The thesis that made it safe: routes are decorator-defined and the guard baselines are keyed by path/name, not filename — so a move + import-rewrite is provably wiring-neutral. A function-level AST check, an ordered-route fingerprint, three byte-pinned baselines, a no-cloud-SDK-in-core layering guard, and — where the suite was thin — bespoke behaviour-golden harnesses backed every claim of "nothing changed."

Branch refactor/foundation · Safety tag pre-refactor (b162595, 2026-06-23) → 888a295 · 152 commits · 533 files · 2026-06-24 → 2026-06-27

01Snapshot

Despite enormous activity, the codebase ended up smaller and provable — the work was dominated by collapse and dedup, gated on a green baseline at every commit.

152
commits
over 4 days
533
unique files touched
86,896
cumulative churn
(sum of every commit)
−3,100
NET lines
(the tree shrank)
563
tests pass
(from ~382 early on)
8 / 8
backend phases done
(0–8 + R1–R21 + Part 11)

Where it landed

A layered backend — api/routers/ (HTTP) · core/ (logic) · nodes/ (orchestration) · modules/ (registration) · utils/ (kernel) — with a unified SQL record store behind a pluggable provider registry, one part-of-speech engine, a hardened-container execution backend, an HMAC-chained Part 11 audit/compliance core, a uniform error contract, and CI. App entry is api.app:app; the live route surface is stable at 320 OpenAPI paths / 368 routes (order-hash b361335f…).

02Timeline — how it unfolded

The branch moved in waves: build the kernel & contracts, unify the domain model, cut storage over to SQL, harden execution, then reorganize the whole HTTP layer, collapse the duplication, and finish with compliance + the last cohesion items.

06-23
0–2

Foundation — hygiene · shared kernel · error contract

Pinned requirements.txt, consolidated utils/{logger,paths,config,atomic} as the kernel, and introduced core/errors.py AppError + a central handler so every failure renders one envelope. (The error-contract tail and CI were finished on 06-27.)

tag pre-refactor b162595
06-24
3

Cohesion core — one part-of-speech engine

Built core/words/: WordType, WordHandler, behaviors, the unified Descriptor, validation, WordRegistry, a single normalize-on-read choke point (reader.read_types tolerates list or keyed-dict on disk), and one read-only /pos surface.

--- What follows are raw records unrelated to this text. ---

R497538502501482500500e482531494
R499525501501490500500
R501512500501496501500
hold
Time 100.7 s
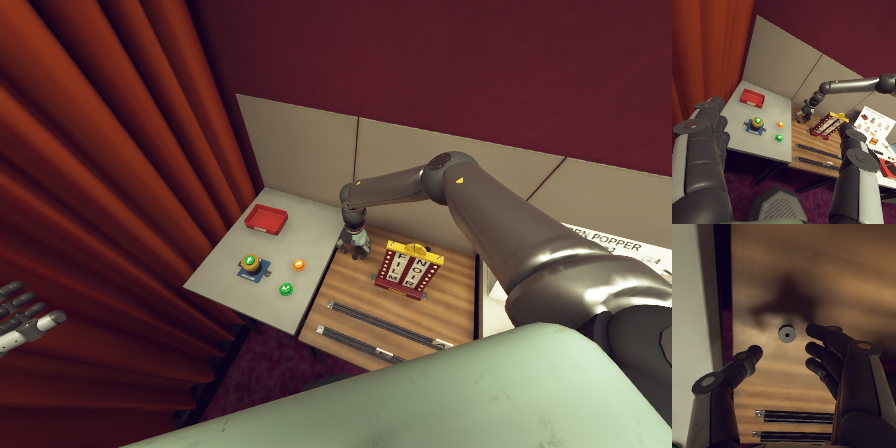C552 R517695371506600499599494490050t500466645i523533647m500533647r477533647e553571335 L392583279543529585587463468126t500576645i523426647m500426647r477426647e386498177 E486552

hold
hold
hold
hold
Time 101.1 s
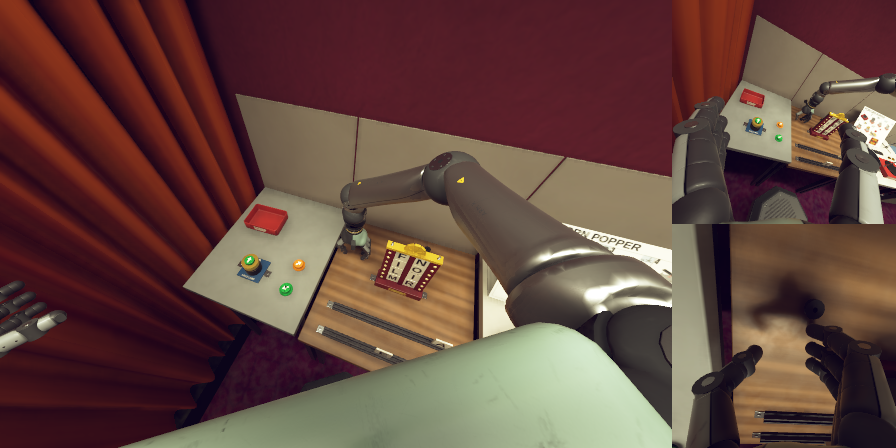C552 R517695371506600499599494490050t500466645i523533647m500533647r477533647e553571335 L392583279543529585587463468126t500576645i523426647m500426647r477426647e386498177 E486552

Editor + workbench + audit now validate through one engine.

8556c74 · db6e772 · 1d6324e · 1bc2583
06-24
4

Dispatch foundation — typed RunContext + executor registry

A typed RunContext at the GUI boundary and a one-lookup kind→executor registry, replacing inline if kind=="parser" branching.

e3b1322
06-24
5

Storage unification — JSONL/folders → one SQL instances table

Provider-neutral ports (core/storage/ports.py, zero cloud SDK) + local adapter + a unified SqlRecordStore + a JSONL→SQL migrator. A reconciliation gate proved the old SQL store and items.jsonl had diverged at the field level; owner chose SQL-authoritative. Then the live cutover on the LIMS data (md5-verified backup + tag pre-phase5-cutover): 222 rows into instances, images relocated, nouns/ folders retired, and the whole app rewired to read/write through factory.get_record_store().

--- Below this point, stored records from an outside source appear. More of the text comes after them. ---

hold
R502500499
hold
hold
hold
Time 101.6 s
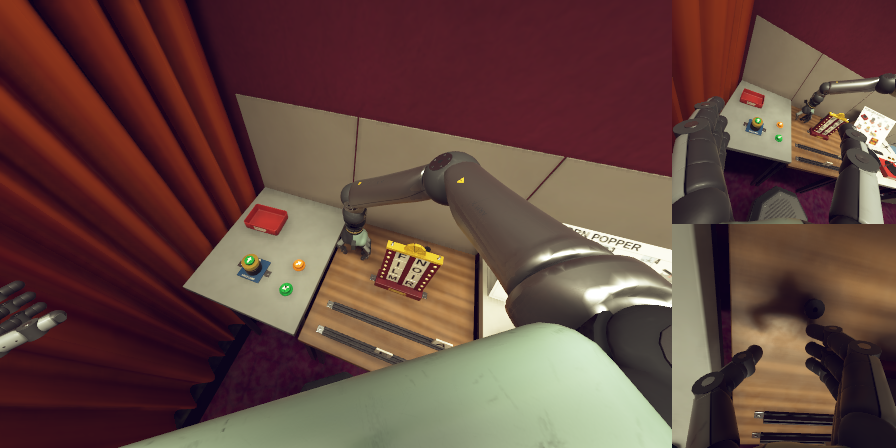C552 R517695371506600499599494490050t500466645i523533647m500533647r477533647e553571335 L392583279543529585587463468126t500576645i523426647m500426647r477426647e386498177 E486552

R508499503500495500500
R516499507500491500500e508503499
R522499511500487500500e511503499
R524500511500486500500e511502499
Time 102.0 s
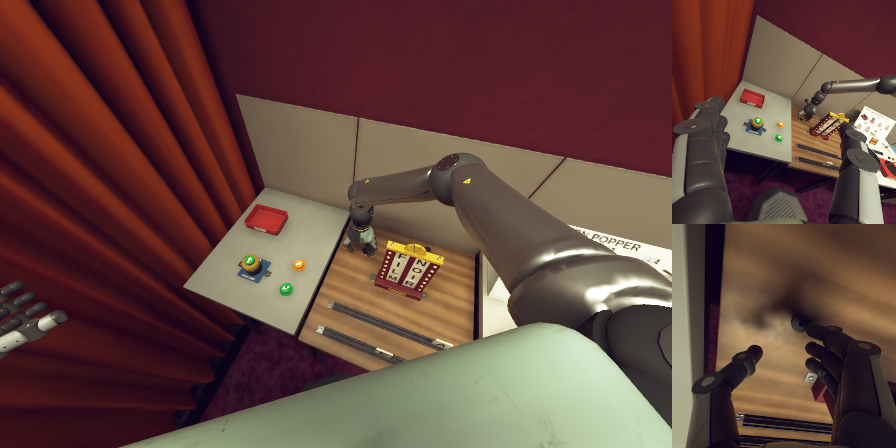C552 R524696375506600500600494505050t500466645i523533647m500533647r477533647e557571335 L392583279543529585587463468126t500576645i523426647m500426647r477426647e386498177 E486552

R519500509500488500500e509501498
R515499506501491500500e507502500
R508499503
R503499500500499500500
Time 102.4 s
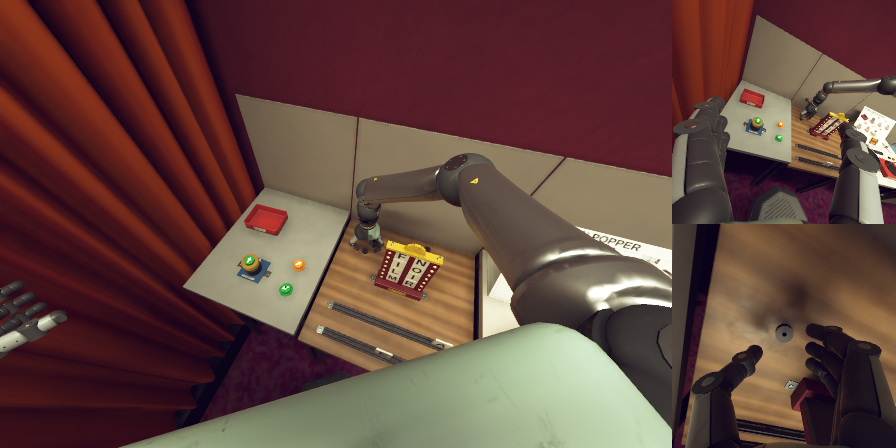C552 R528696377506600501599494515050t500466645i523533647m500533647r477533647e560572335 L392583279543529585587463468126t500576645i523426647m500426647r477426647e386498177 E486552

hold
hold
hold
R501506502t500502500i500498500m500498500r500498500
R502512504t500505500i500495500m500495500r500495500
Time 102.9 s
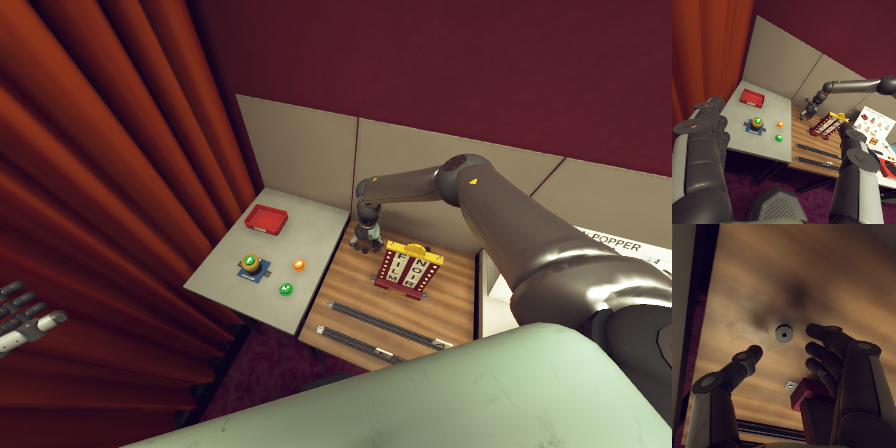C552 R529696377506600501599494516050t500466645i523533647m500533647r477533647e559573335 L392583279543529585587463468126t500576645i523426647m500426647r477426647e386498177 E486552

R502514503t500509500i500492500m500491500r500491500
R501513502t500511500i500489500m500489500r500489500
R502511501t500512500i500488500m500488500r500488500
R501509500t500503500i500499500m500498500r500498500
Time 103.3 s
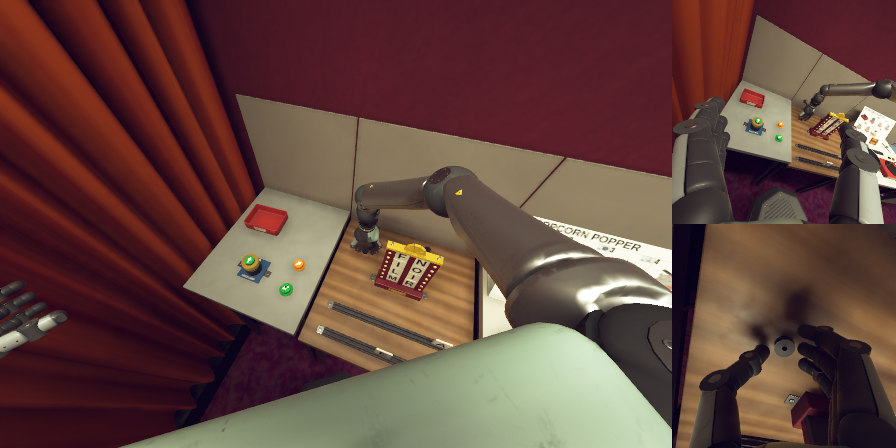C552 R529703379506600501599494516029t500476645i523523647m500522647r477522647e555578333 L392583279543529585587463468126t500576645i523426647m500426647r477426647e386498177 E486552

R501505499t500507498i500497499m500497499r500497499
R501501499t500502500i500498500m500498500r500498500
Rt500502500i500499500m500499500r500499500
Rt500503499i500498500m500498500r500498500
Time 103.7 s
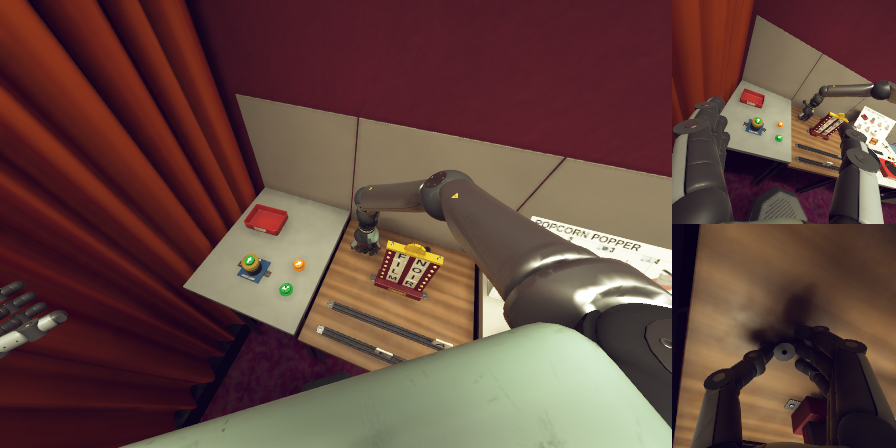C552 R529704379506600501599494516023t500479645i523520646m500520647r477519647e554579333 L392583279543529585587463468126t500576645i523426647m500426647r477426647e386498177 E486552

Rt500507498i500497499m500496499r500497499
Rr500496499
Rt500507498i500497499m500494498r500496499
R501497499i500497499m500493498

8c99db9 · bcefc76 · c8dc301 → app-rewire 91a985c…2bc5183
06-25
6

Backends & hardening — R15 execution + R21 front door

One ExecutionBackend seam with the hardened container as the default (in-process gated behind a flag), a hardened command builder (utils/container_run.py: non-root, --cap-drop=ALL, read-only rootfs + tmpfs, no-new-privileges, pid/mem/cpu caps, --network=none), and a host-gateway artifact broker (path-containment, no-symlink, ext+magic-byte allow-list, size/count caps). Verified end-to-end on real rootless podman. Plus the R21 page-node/module factories + single registry-mounted front door.

5da3c20…32463a7
06-25
6+

Orchestration-engine hardening

Fail-fast/loud startup validation (no silent duplicate-name overwrite), guards fail-closed, the live trigger chain de-silenced + per-handler timeout (an EventDispatcher down-payment), and a shared-singleton mount dedup that collapsed 947→375 route entries with paths unchanged.

39043af…ce6a416
06-25→26
RE

Backend reorganization — passes 1–4 (the "god files")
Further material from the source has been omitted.